I opened a PMR with IBM support and was given a modified drslot_chrp_slot
binary, which has a temorary fix for this issue. The APAR IV36448 was opened to deal with this issue in future AIX and VIOS versions.
Although the DLPAR operation now works with the modified drslot_chrp_slot
binary, the cfglog
may still contain errors which look like this:
... C4 4325452 15:04:29 drscript_main.c 544 Invoking script (/usr/lib/dr/scripts/all/viosdr) with command (postacquire) C4 4325452 15:04:29 drscript_main.c 546 invoke_one_DR_script: entry->command:9, timeout:20, script idx:3, resource name: slot C4 4325452 15:04:29 drscript_main.c 1673 set_env_vars: entry: cmd : postacquire C4 4325452 15:04:29 drscript_main.c 1719 set_env_vars: exit: DR_FORCE=FALSE DR_DRC_NAME="HEA 1" C4 4325452 15:04:29 drscript_main.c 577 Environment var list: DR_FORCE=FALSE DR_DRC_NAME="HEA 1" C4 4325452 15:04:29 drscript_main.c 615 Parent: Waiting on the pipe for any info:out_line:0x20010398, pipeinp: 0xf06324e8 C4 4325452 15:04:29 drscript_main.c 782 Execing:(DR_FORCE=FALSE DR_DRC_NAME="HEA 1" /usr/lib/dr/scripts/all/viosdr) with cmd:postacquire, resource_name: slot C4 4325452 15:04:29 drscript_main.c 630 Script returned string: (Execing:(DR_FORCE=FALSE DR_DRC_NAME="HEA 1" /usr/lib/dr/scripts/all/viosdr) with cmd:postacquire, resource_name: slot ) C4 4325452 15:04:29 drscript_main.c 690 out of fgets while loop C4 4325452 15:04:29 drscript_main.c 697 waiting for status C4 4325452 15:04:29 drscript_main.c 710 child returned status: 1 C4 4325452 15:04:29 drscript_main.c 711 Script returned status: 1 ...

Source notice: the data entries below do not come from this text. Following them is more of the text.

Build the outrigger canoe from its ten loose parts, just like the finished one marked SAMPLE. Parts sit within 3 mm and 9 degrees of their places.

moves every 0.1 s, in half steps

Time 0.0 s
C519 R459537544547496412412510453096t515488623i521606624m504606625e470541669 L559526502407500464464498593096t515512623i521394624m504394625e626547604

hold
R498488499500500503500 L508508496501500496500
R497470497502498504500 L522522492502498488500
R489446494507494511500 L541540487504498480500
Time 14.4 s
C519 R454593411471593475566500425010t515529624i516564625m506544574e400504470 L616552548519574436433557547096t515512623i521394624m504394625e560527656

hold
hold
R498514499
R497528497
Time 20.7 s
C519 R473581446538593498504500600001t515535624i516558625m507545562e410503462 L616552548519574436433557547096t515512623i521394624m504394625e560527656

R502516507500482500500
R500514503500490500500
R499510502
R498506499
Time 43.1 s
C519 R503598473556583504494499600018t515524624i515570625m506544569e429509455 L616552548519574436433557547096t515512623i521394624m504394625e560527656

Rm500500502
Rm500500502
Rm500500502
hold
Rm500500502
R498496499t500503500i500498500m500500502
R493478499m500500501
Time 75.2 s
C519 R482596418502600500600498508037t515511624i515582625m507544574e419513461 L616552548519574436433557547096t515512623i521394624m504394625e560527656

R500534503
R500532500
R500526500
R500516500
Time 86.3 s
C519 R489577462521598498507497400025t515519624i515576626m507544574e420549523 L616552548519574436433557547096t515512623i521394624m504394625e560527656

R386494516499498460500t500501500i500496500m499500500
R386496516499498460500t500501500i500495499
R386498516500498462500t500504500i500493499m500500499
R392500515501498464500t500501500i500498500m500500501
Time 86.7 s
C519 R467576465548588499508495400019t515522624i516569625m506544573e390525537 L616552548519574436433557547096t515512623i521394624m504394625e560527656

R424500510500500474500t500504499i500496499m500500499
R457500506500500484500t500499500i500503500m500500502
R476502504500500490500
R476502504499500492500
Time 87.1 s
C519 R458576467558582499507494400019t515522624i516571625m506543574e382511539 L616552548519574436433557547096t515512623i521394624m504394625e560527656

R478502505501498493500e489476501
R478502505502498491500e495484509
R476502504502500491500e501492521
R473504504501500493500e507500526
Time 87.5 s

The problem here is with the /usr/lib/dr/scripts/all/viosdr
script. Another PMR with IBM support was opened and according to the developer:
Its (N.B.:viosdr
) purpose is to identify virtual adapters that are added to the system with DLPAR and automatically run the correct cfgmgr method to configure them.
LHEA adapters are not currently supported by this method so it should have ignored them and just returnedVIOSDR_SUCCESS
(zero)“.
Unfortunately there is currently no fix available for this issue.